When futurist author Alvin Toffler wrote a book in 1970 called Future Shock, the title worked its way into the national lexicon as a way to describe how society was reacting to overwhelming technological change. He described it as a personal perception of “too much change in too short a period of time” or simply, information overload where we are struggling, perhaps even stressed, to keep up with the accelerated pace of new information.
Is it a bridge too far to suggest that in some respects our knowledge base in renal cell carcinoma (RCC) has left more than a few observers in “future shock,” trying to keep up with the velocity of changes that in 2018 could usher in significant changes in the strategies for frontline therapy in RCC? Perhaps “future shock” is an exaggeration, but it is certainly accurate to envision a time a few months from now, perhaps when we are all preparing for the next ASCO meeting in June, when we look forward to a calculus to help us clarify the multitude of changes proposed for frontline and second line therapy for RCC.

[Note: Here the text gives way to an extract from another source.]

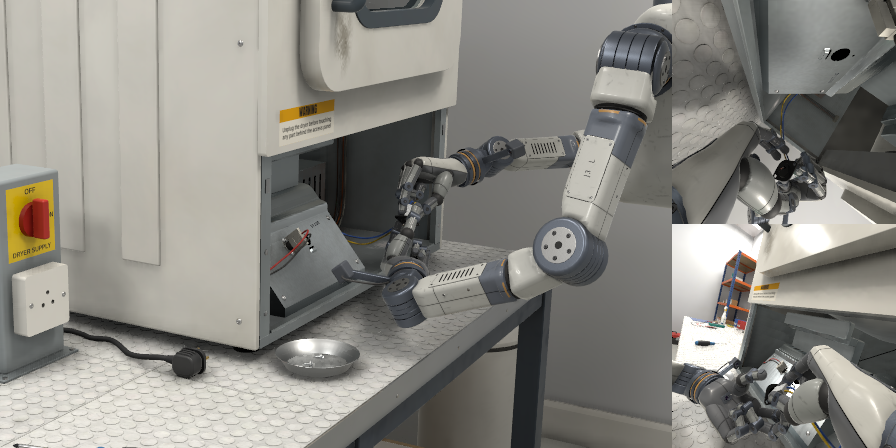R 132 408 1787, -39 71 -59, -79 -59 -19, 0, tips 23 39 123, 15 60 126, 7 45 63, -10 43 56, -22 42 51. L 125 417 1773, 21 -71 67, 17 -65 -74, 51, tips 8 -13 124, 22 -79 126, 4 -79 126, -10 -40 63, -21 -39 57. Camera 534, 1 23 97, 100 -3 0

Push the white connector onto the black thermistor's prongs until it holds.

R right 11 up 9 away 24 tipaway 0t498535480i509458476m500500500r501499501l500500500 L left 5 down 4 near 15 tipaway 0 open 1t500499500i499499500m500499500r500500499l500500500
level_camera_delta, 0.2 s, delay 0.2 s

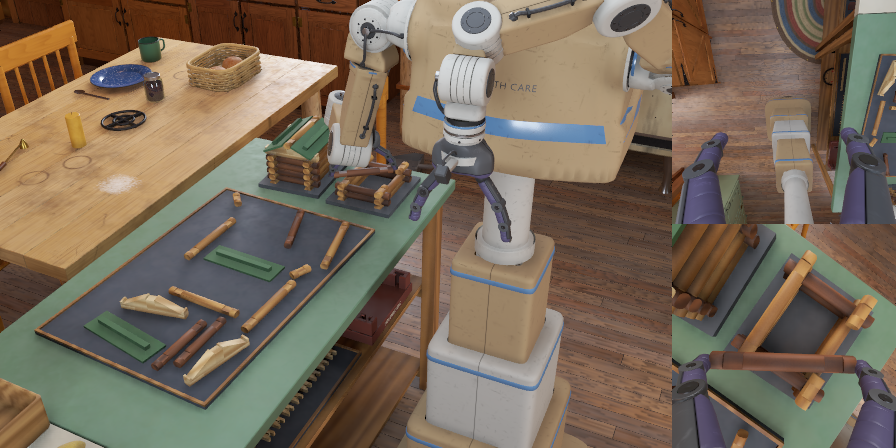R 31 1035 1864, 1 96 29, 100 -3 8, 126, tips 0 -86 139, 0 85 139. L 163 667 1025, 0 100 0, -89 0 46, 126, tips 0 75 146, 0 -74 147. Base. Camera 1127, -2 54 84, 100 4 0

Recent meetings of the European Society of Medical Oncology (ESMO) and other scientific sessions such as the Society for Immunotherapy of Cancer (SITC) suggest a key turning point in frontline strategies for renal cell carcinoma (RCC). We are on the cusp of a shift in the paradigm for frontline choices. Now that cabozantinib has been approved (see page 103), and assuming that the ipilimumab-nivolumab combination will be approved in the foreseeable future, there are a wide range of questions that need to be addressed as we grapple with choices in an attempt to apply evidence-based approaches to a shifting paradigm of treatment.
The ESMO meeting of 2017 helped to move the needle on several fronts, notably with regard to data on cabozantinib. With previous data compiled by an open-label design, we needed additional evidence to support the findings from the CABOSUN trial. ESMO delivered what was expected in the form of results from an independent review board. Results from the IRC indicated that the response rate for frontline cabozantinib in intermediate- and poor-risk patients declined, but that is fairly typical of what might be expected.
We know from experience in other trials that when investigators proceed to an IRC analysis, this phase is likely to reveal a tendency in the earlier stages of the trial to be somewhat sanguine about outcomes. For example, among RCC patients who have shown, let’s say, a 25% reduction in tumor size, investigators may characterize this finding as a “partial response.” However, such responses scrutinized in the IRC analysis may be recategorized because the review suggests otherwise. This is particularly true when evaluations of whether end points have been reached are considered in a relatively subjective context.
The advantage of having an independent review board review all the radiological data was important. With regard to this IRC data, the reviewers are not aware of which patients are assigned to a drug. And they are not aware of what the investigators had said about these patients. The board simply measures the tumors and whether there was progression or reduction. The bottom line is that a major question mark regarding the validity of results previously presented through the CABOSUN trial has essentially been lifted. The robust data translate to an improvement in outcomes for patients in first line therapy who are intermediate to poor risk compared to treatment with sunitinib.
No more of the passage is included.